Investors and traders were relieved to see the inflation data lower than expected from the July reading. The lighter numbers seem to point toward lower prices in energy, gasoline products and some energy/utility along with natural gas. Those commodities have been coming down since June, so it comes as no surprise to us. Indeed, the Cleveland Fed's nowcasting for inflation signaled the low month-over-month reading toward the end of July, so this really should not have shocked anyone (note: its forecasts are pretty accurate). Last week's upside surprise on jobs pushed the Atlanta Fed to boost its GDPnow forecast for the third quarter to 2.5%, a pretty big jump from the prior week of 1.4%.

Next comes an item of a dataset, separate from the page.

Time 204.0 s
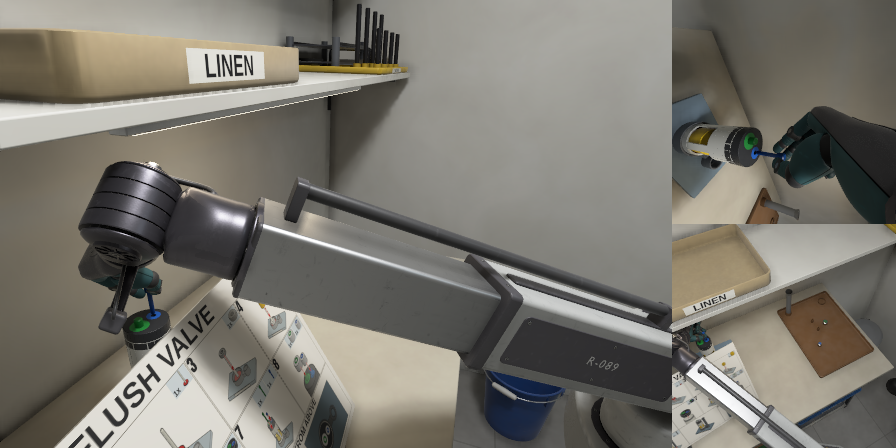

Still, prices remain elevated as the year-over-year numbers for both the Producer Price Index (PPI) and Consumer Price Index (CPI) remain at stunningly high levels, and the Fed cannot be happy with it. Core inflation remains very hot, which strips out food and energy. While the job market still seems strong, productivity was once again a negative in second quarter and unit labor costs are also higher than expected. This all means less bottom line for businesses while needing to hike prices to deal with higher raw material costs and perhaps a slowing consumer. It's hard to see the positives here, but the stock market is certainly trying.

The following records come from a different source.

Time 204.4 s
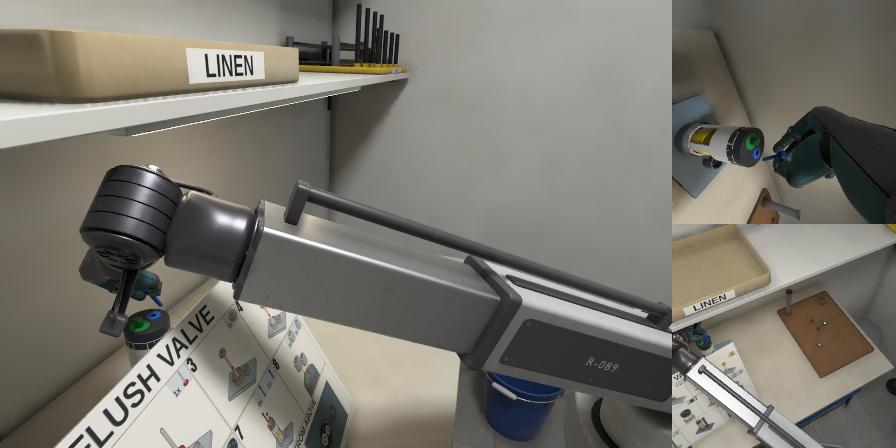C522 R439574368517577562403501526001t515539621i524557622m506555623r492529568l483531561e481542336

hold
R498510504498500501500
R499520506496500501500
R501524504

From the recent lows two months ago the stock market is up a tremendous 15% (S&P 500) over that span. Even so, the index is under water for 2022, though it is gaining ground quickly. We noted in our rundown Wednesday the potential clash of two celestial bodies -- the big downtrend line that started from the beginning of 2022 and the price action thrust from the lows in mid-June. We could see these two come together very soon and perhaps near the 4,300 level, where big decisions will be made (sell into the resistance or keep on buying for the rally to continue).
Earnings this week remain a mixed bag. Walt Disney Co. (DIS) beat and provided a bit of color for the rest of the year as it increased prices. This seems to be the theme for the rest of 2022, which creates more uncertainty as we move into the fall.
Technically, the markets are still very overbought and could be vulnerable to a pullback at any time. Oscillators are swelling, but breadth remains the one indicator that is leading the markets higher. Strong breadth means more buyers are showing up.
An interesting stat this month: Of the nine trading days so far in August, seven of those days for the S&P 500 ended down and only two were up. Those two were Aug. 3 and Aug. 10. Based on the preceding, you might expect the S&P 500 to be down for the month, but no, it is actually UP 1.8% so far in August! Pretty incredible that two sessions this month have carried the markets higher.